“But Dad, you’re a successful drug addict.” Those words spoken by my teenage son, Nick, chilled me to the bone. The charade I’d lived for more than a decade was crumbling. My son was following in my footsteps, using a drug that could kill us both.
I need to do something before one of us went to prison – or worse. But first, I need to snort the two bags of heroin he just left me so I won’t be dope sick.
You can’t read the news without hearing of the opioid pandemic sweeping our country. You may wonder how it starts – and who an addict really is. My name is Tim Ryan and I’m an alcoholic and drug addict. I know addiction better than most, because I lived it for 30 years. You name it, I’ve done it – booze, LSD, angel dust, cocaine, crystal meth, amphetamines and heroin.
But if you saw me years ago, you wouldn’t peg me as an addict. Addicts aren’t world-class barefoot water skiers or six-figure tech recruiters with office space in downtown Chicago, right? Addicts don’t own large houses in the suburbs, marry beautiful wives, and raise four kids. Yet that was my world and I was in control – until I wasn’t.

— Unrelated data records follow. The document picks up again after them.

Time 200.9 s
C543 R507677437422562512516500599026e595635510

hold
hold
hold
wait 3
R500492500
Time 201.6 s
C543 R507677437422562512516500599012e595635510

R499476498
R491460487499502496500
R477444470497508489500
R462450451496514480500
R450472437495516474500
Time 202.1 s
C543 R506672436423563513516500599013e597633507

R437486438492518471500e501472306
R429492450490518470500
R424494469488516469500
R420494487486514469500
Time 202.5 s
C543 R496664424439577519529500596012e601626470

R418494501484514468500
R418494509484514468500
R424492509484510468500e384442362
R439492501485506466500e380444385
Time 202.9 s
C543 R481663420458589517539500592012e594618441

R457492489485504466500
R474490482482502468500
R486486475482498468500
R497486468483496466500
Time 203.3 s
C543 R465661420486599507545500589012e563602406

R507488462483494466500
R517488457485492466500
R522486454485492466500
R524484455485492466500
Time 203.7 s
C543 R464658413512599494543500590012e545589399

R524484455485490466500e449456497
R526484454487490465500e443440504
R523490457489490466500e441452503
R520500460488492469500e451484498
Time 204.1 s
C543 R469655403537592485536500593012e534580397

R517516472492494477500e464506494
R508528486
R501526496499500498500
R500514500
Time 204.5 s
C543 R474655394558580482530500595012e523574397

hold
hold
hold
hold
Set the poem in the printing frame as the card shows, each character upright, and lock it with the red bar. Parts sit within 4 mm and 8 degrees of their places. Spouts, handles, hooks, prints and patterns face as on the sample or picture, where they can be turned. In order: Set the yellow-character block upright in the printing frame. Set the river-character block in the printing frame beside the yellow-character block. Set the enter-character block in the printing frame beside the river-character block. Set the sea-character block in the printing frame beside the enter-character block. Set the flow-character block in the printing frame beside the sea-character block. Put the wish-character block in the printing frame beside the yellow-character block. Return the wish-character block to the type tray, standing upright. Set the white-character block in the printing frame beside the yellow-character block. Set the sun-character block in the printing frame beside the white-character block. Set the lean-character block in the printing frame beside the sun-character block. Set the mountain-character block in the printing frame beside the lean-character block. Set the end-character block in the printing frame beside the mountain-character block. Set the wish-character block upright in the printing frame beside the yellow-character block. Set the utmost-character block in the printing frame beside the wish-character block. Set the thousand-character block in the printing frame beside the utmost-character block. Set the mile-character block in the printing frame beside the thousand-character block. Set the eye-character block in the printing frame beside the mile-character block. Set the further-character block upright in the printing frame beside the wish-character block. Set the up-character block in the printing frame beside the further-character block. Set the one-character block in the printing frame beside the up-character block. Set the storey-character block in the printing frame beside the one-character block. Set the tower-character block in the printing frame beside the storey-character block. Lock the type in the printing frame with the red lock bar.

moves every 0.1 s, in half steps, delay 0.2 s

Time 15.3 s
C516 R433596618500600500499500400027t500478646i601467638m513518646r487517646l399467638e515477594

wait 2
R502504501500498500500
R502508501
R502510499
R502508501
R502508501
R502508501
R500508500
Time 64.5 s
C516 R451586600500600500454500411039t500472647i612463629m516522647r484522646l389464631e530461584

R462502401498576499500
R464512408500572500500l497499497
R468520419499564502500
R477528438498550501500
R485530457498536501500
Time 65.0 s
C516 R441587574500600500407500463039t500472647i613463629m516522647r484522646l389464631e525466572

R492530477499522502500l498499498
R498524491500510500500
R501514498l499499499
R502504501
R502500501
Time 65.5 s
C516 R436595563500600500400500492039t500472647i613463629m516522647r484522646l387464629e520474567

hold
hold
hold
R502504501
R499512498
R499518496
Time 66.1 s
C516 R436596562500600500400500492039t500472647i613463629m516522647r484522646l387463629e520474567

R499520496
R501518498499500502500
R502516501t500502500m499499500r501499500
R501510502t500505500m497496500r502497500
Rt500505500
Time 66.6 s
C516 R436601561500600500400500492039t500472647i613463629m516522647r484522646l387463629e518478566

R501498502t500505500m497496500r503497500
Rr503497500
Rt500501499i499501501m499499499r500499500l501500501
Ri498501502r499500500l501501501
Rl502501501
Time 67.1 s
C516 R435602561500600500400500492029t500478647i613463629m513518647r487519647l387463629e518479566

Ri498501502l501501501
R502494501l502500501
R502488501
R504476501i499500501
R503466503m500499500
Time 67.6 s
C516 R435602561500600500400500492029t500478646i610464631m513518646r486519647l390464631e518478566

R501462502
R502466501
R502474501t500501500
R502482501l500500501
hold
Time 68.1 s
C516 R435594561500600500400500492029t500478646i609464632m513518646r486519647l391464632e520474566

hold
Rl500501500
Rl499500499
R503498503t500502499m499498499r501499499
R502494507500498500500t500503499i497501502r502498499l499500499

Most boys grow up wanting to be a rock star, pro athlete or firefighter. Not many dream of becoming a felon with drug charges. But I thank God daily for the prison where I started to recover my life. It was here that I outlined a business plan for my non-profit, A Man in Recovery Foundation. I shared a cell with gang leaders, humbled and grateful for another day to breathe.
When I left prison I got busy helping anyone I could. I started groups for addicts and formed one where loved ones of addicts could join to get support and talk openly. I met with law enforcers and legislators, creating programs to put people into treatment instead of prison. I got calls from the media and was on national news.
And for the first time in my life, I acted like a parent to my children – and not a friend. Nick, my son that I introduced to heroin, bounced in and out of jail and treatment centers as he continued to battle his own demons. Visiting him at a center, I saw him experience a small taste of recovery. He said, “Dad, once I get clean, we’ll go on the speaking circuit together and save lives.”
Addiction affects and involves entire communities, and as an addict, I knew that we were short on solutions and hope. As an addict speaking to addicts, the world started to listen.
As my recovery strengthened, Nick’s began falling apart. When I got the call that he’d overdosed, I flashed back to his words: “Dad, you are a successful drug addict.” I wanted to respond, “Nick, there is no successful drug addict.” But it was too late. When I saw his cold, lifeless body on a hospital gurney with tubes coming out of his mouth, my former self would have reached for the drugs. Instead, all I could think was, “I need to get to a meeting.” Some people let their losses bury them. There are moments I want to do that. But I can’t. I’m relentless in my pursuit of finding solutions to the opioid epidemic, because I couldn’t save Nick. And I’m living, breathing proof that recovery works. I’ve attended hundreds of funerals, and as sick as I am of burying people, I will attend hundreds more if I can guide one person into recovery. Addressing our opioid epidemic starts with helping the addict next door – or yourself. We cannot hide from this problem, because it touches us all. Reach out today.